With this command audios with names "mixture1.wav" and "mixture2.wav" will be processed and results will be stored in `./results/` folder in WAV format.

### All available keys
* `--input_audio` - input audio location. You can provide multiple files at once. **Required**
* `--output_folder` - output audio folder. **Required**
* `--cpu` - choose CPU instead of GPU for processing. Can be very slow.
* `--overlap_large` - overlap of splitted audio for light models. Closer to 1.0 - slower, but better quality. Default: 0.6.
* `--overlap_small` - overlap of splitted audio for heavy models. Closer to 1.0 - slower, but better quality. Default: 0.5.
* `--single_onnx` - only use single ONNX model for vocals. Can be useful if you have not enough GPU memory.
* `--chunk_size` - chunk size for ONNX models. Set lower to reduce GPU memory consumption. Default: 1000000.
* `--large_gpu` - it will store all models on GPU for faster processing of multiple audio files. Requires at least 11 GB of free GPU memory.
* `--use_kim_model_1` - use first version of Kim model (as it was on contest).
* `--only_vocals` - only create vocals and instrumental. Skip bass, drums, other. Processing will be faster.

### Notes
* If you have not enough GPU memory you can use CPU (`--cpu`), but it will be slow. Additionally you can use single ONNX (`--single_onnx`), but it will decrease quality a little bit. Also reduce of chunk size can help (`--chunk_size 200000`).
* In current revision code requires less GPU memory, but it process multiple files slower. If you want old fast method use argument `--large_gpu`. It will require > 11 GB of GPU memory, but will work faster.
* There is [Google.Collab version](https://colab.research.google.com/github/jarredou/MVSEP-MDX23-Colab_v2/blob/main/MVSep-MDX23-Colab.ipynb) of this code.  

## Quality comparison

Quality comparison with best separation models performed on [MultiSong Dataset](https://mvsep.com/quality_checker/leaderboard2.php?sort=bass). 

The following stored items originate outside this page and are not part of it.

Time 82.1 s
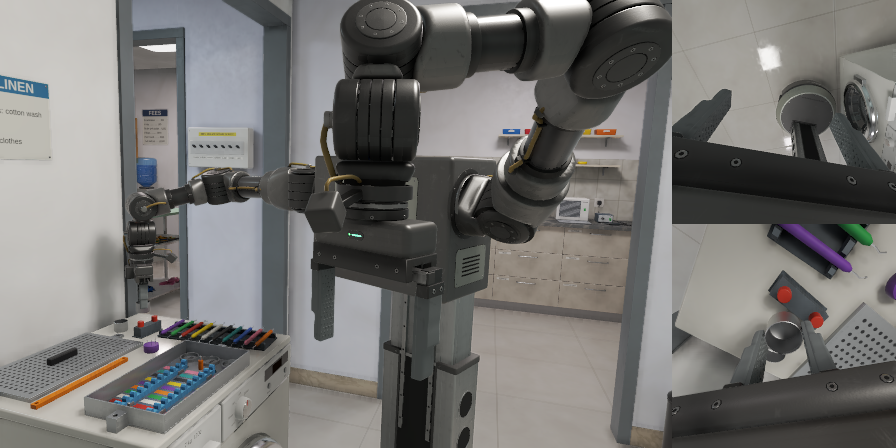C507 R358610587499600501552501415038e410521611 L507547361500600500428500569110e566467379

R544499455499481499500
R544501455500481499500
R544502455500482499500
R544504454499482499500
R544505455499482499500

| Algorithm     | SDR bass  | SDR drums  | SDR other  | SDR vocals  | SDR instrumental  |
| ------------- |:---------:|:----------:|:----------:|:----------:|:------------------:|
| MVSEP MDX23   | 12.5034   | 11.6870    | 6.5378     |  9.5138    | 15.8213            |
| Demucs HT 4   | 12.1006   | 11.3037    | 5.7728     |  8.3555    | 13.9902            |
| Demucs 3      | 10.6947   | 10.2744    | 5.3580     |  8.1335    | 14.4409            |
| MDX B         | ---       | ----       | ---        |  8.5118    | 14.8192            |

* Note: SDR - signal to distortion ratio. Larger is better.

## GUI

![GUI Window](https://github.com/ZFTurbo/MVSEP-MDX23-music-separation-model/blob/main/images/MVSep-Window.png)

* Script for GUI (based on PyQt5): [gui.py](gui.py).
* You can download [standalone program for Windows here](https://github.com/ZFTurbo/MVSEP-MDX23-music-separation-model/releases/download/v1.0.1/MVSep-MDX23_v1.0.1.zip) (~730 MB). Unzip archive and to start program double click `run.bat`. On first run it will download pytorch with CUDA support (~2.8 GB) and some Neural Net models.
* Program will download all needed neural net models from internet at the first run.
* GUI supports Drag & Drop of multiple files.
* Progress bar available.

## Web Interface
executing `web-ui.py` with python will start the web interface locally on `localhost` (127.0.0.1).
You'll see what port it is running on within the terminal output.

![image](https://github.com/Ma5onic/MVSEP-MDX23-music-separation-model/assets/18509613/ae7130a5-60a4-4095-abbd-5290e84dcf7c)

* Browser-Based user interface
* Program will download all needed neural net models from internet at the first run.
* supports Drag & Drop for audio upload (single file)

![Web-UI Window](https://github.com/ZFTurbo/MVSEP-MDX23-music-separation-model/assets/18509613/4872f6aa-5896-44e9-8885-eaee1de3f4ee)


## Changes

### v1.0.1
* Settings in GUI updated, now you can control all possible options
* Kim vocal model updated from version 1 to version 2, you still can use version 1 using parameter `--use_kim_model_1`
* Added possibility to generate only vocals/instrumental pair if you don't need bass, drums and other stems. Use parameter `--only_vocals`
* Standalone program was updated. It has less size now. GUI will download torch/cuda on the first run. 

## Citation

* [arxiv paper](https://arxiv.org/abs/2305.07489)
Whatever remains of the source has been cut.